Nicholls-Lee, R.F., Boyd, S.W. and Turnock, S.R.
Use of cryogenic buoyancy systems for controlled removal of heavy objects from the seabed.
In, ASME 28th International Conference on Ocean, Offshore and Arctic Engineering, OMAE 2009, Honolulu, Hawaii, USA,
American Society Of Mechanical Engineers (ASME)10pp.
The concept design of a lightweight cryogenic marine heavy lift buoyancy system has been investigated. The approach makes use of a novel cryogenic system for provision of buoyancy within the ocean environment. The objective is to be able to lift or lower large displacement objects under full remote control. The nature of subsea lifting and lowering operations requires a high degree of precise control for operational safety, reasons and to preserve the structural integrity of the load. The lift operation occurs in two phases: Development of lift to overcome seabed suction, and then rapid reduction of buoyancy to maintain a controlled ascent. Descent involves controlled release of the buoyancy. The proposed buoyancy system consists of a buoyancy chamber and an integral cryogenic gas generation unit. The application of an on-board gas generation unit allows the removal of the engineering challenges associated with use of compressors and the concomitant complex manifold of connecting umbilical pipe work. It provides for a fully remote system completely eliminating all risk associated with extensive physical surface to subsea connection throughout the entire lift operation.

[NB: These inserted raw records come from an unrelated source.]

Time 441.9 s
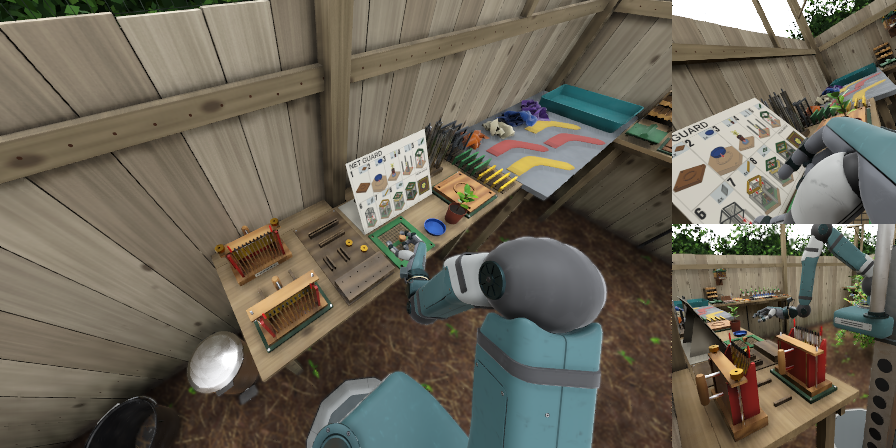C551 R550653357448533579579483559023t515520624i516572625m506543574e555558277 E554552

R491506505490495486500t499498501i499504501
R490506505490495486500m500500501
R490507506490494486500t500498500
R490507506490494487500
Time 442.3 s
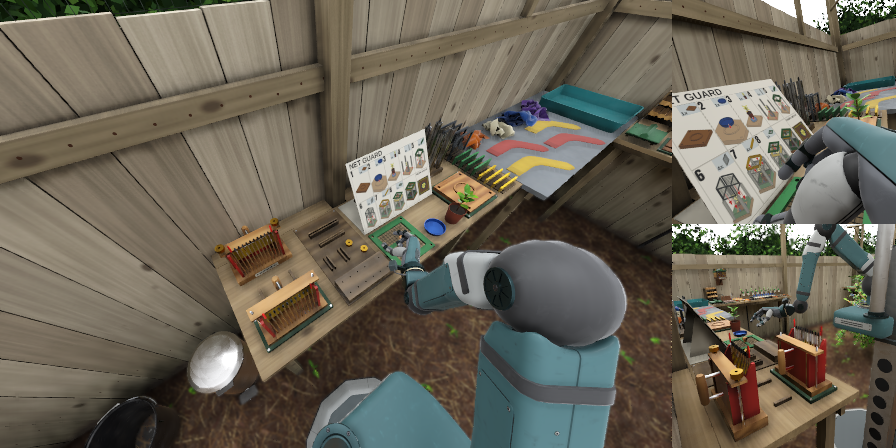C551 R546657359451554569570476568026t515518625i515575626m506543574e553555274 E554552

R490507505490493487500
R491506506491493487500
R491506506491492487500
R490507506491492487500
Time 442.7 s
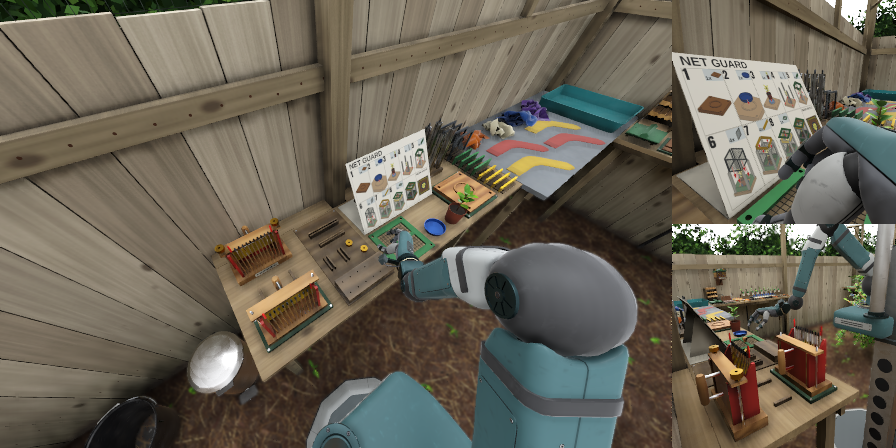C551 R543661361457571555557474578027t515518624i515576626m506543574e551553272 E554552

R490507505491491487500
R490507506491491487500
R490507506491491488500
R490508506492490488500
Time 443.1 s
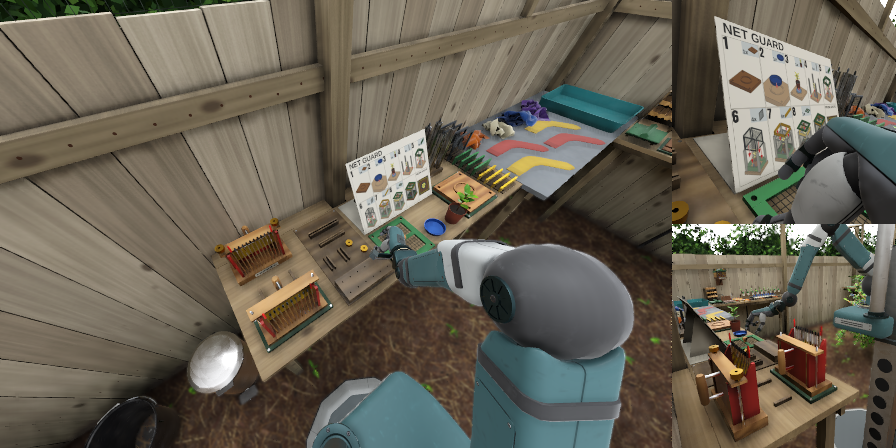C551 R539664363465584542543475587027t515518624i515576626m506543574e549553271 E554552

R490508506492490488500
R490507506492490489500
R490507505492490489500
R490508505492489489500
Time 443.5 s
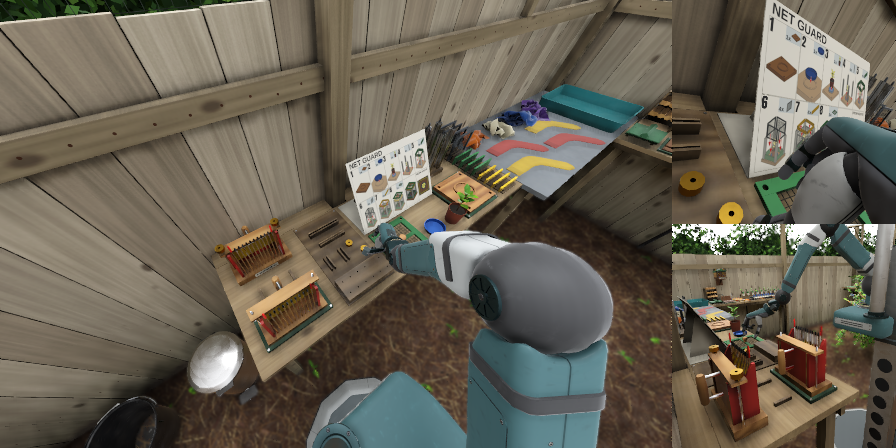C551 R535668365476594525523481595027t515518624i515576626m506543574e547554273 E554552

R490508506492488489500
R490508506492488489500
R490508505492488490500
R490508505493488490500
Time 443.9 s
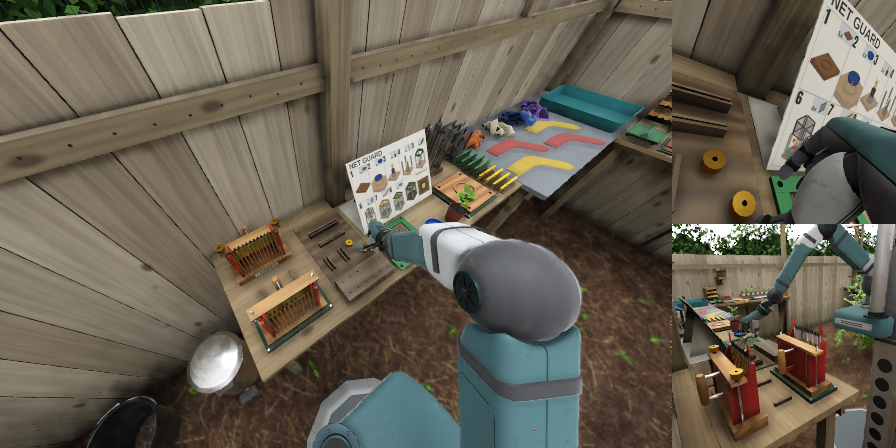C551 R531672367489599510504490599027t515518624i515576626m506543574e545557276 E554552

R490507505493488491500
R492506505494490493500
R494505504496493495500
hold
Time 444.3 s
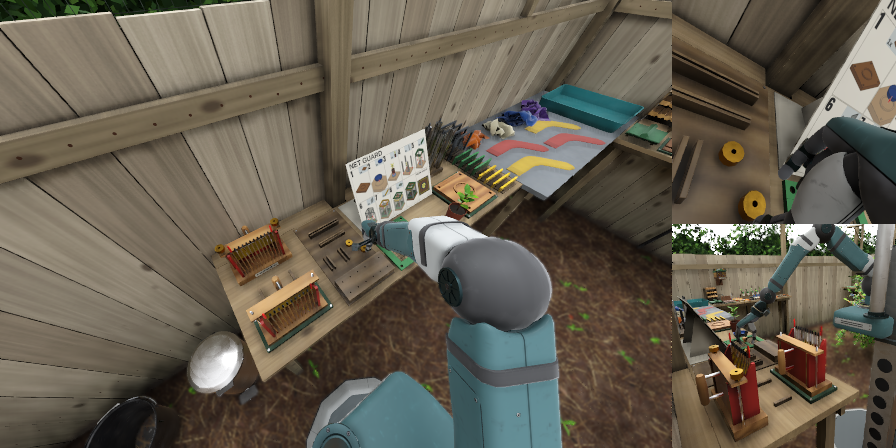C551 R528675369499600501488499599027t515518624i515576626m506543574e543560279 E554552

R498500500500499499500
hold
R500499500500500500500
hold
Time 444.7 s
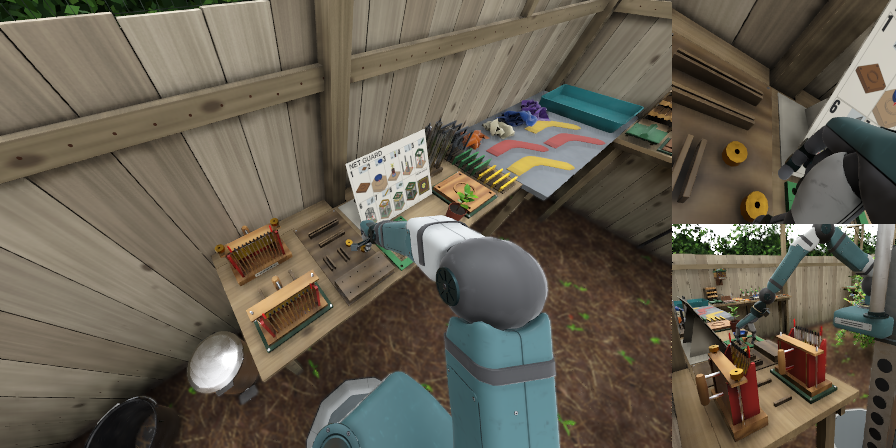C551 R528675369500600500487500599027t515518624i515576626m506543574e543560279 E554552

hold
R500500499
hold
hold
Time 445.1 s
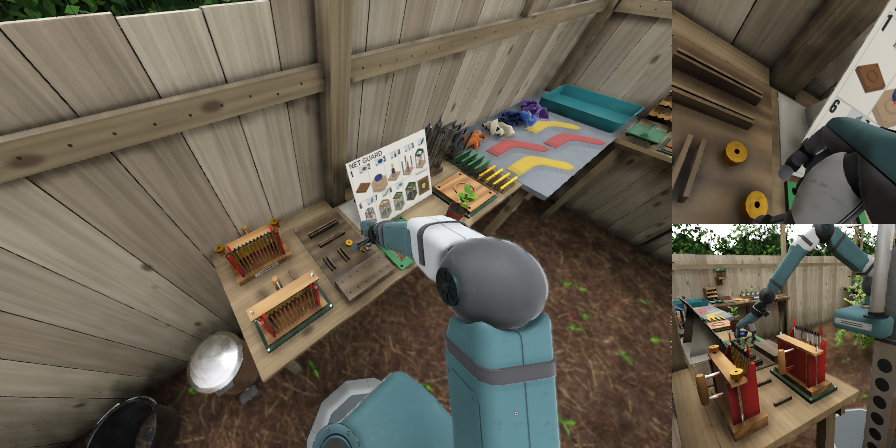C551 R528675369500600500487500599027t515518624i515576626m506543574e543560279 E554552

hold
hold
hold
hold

The opening stages of the project work include the development of a system that will operate efficiently and effectively to a depth of 350m. An initial general arrangement for the buoyancy system has been developed. A number of these systems involve considerable design and development, these include: structural design of the buoyancy chamber, mechanical systems to control and connection to the lift device, the cryogenic system itself and overall process control systems. As part of the design process for such an arrangement, numerical simulation of the complete system has been undertaken in order to develop mechanical, cryogenic and process control systems efficiently and effectively. This system simulation has been developed using Matlab Simulink. This paper considers the overall design concept and associated system development issues. These are illustrated through use of the time accurate simulation of alternative design configurations that confirm the viability of the concept. A main conclusion is that minimisation of the dry weight of the system is critical to cost-effective operation of the project.